I feel lucky to have such a plan. Although work structure would be good there are many days I can't get out of bed and my memory and word finding capability is very bad ( not so good for a public speaker!)....so I keep waiting for meds that work....I force myself to go to outreach programs at the hospital. This helps make me get dressed showered etc. plus I have a loving husband and four kids to keep me from giving in...they get me up in the morning. I want to avoid them but they won't let me o;)
Good luck with your situation!
Mags

> > Working provides a structure to my day that I can't give myself
> > and contact with other people which I would choose not to have.
> I think you're right about structure--that's part of why I'm hesitant to ask for leave, even though it *seems* relatively easy to get through my co. Ironically, I think I might actually get more social contact with people if I took some time off and did volunteer work, as I have a long commute and a solitary job.
>
> > I find it much harder to go back than it would have been to just continue slogging along.
> Another important point...
>
> > I'm sure that there are exceptions where it would be better to leave. [snip] You'll need to decide for yourself which group you're in.

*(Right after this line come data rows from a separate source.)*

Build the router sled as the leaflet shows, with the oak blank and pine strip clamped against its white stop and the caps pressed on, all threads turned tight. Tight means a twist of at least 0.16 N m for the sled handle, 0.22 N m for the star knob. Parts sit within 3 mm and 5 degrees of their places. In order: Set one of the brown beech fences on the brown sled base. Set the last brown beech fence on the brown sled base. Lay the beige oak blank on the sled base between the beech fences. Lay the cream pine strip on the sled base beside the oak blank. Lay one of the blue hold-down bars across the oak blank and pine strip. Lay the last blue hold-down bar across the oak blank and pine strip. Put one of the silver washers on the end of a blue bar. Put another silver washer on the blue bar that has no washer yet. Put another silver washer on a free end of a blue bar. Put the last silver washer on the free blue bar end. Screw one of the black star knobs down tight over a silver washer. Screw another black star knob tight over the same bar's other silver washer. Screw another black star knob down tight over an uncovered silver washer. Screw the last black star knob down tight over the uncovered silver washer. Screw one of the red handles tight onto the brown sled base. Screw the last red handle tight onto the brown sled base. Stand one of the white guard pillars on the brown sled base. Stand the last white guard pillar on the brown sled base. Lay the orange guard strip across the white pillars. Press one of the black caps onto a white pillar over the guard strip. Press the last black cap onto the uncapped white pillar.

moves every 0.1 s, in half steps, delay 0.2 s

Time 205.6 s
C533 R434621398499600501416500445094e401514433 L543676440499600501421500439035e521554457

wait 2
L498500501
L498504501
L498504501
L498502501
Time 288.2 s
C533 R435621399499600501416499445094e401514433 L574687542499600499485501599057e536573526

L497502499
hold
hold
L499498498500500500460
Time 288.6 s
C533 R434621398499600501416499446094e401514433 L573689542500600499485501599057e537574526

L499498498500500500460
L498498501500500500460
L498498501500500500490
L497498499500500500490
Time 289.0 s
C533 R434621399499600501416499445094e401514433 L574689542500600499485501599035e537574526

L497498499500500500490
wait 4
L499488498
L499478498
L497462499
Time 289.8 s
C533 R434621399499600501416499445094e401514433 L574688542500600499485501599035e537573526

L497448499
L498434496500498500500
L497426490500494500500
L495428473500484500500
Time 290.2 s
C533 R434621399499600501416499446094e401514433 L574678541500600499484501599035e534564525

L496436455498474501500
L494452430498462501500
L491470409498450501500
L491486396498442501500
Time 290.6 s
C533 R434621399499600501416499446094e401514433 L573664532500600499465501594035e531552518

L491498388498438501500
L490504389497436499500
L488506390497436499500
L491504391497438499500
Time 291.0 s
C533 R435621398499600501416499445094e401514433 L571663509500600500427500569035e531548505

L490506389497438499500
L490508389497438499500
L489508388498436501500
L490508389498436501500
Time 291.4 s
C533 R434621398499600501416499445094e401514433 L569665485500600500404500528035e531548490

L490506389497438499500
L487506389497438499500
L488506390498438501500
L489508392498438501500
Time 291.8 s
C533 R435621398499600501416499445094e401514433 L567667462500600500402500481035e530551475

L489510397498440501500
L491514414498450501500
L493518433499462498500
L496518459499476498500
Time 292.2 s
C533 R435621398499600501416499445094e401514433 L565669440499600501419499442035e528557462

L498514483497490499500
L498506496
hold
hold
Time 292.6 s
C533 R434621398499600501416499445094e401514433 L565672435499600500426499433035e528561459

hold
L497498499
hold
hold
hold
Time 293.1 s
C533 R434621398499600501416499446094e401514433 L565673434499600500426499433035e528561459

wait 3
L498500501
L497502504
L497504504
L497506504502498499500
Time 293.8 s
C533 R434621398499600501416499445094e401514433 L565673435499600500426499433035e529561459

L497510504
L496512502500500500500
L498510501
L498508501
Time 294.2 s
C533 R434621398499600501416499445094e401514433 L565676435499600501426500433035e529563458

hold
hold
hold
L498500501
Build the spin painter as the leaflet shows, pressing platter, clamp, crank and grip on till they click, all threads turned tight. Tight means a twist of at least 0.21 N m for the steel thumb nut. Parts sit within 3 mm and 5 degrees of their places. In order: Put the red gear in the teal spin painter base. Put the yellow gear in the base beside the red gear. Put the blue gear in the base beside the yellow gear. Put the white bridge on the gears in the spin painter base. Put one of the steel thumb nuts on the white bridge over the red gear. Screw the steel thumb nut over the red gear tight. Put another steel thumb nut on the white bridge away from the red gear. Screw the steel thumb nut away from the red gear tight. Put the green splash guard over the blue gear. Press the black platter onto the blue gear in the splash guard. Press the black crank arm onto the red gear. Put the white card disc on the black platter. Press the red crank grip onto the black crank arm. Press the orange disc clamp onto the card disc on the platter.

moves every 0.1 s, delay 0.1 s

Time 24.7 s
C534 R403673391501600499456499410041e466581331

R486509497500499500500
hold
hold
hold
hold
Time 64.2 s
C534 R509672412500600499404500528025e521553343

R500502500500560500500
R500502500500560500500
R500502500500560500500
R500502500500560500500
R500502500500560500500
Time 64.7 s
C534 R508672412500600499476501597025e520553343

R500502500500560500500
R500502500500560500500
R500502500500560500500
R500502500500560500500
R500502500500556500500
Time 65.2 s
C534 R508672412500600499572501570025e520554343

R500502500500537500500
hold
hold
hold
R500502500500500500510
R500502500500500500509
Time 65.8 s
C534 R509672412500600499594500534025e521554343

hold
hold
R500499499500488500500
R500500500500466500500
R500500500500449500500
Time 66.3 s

> ...but this is part of my concern too. Prof. licenses and continuity aren't really a concern for me, and I find that coming to work seems to make me feel worse, especially because of the commute. Alas, I think I just need to quit my job and find another that is closer and more team-oriented, but if I quit I will be an unemployed techie in the Bay Area, and the first time I did that was hard enough. Sigh.
>
> > By the way if you've been in treatment for 2 years and are now getting worse it may be time to look at a different treatment.
> Yes, I'm trying new medication regimens and now I'm going to talk therapy twice a week. I've only been with this therapist for nine months, so I don't think it's time to give up on her yet. :}
>
> Thanks for your response -- it's really good to get other people's perspectives about this.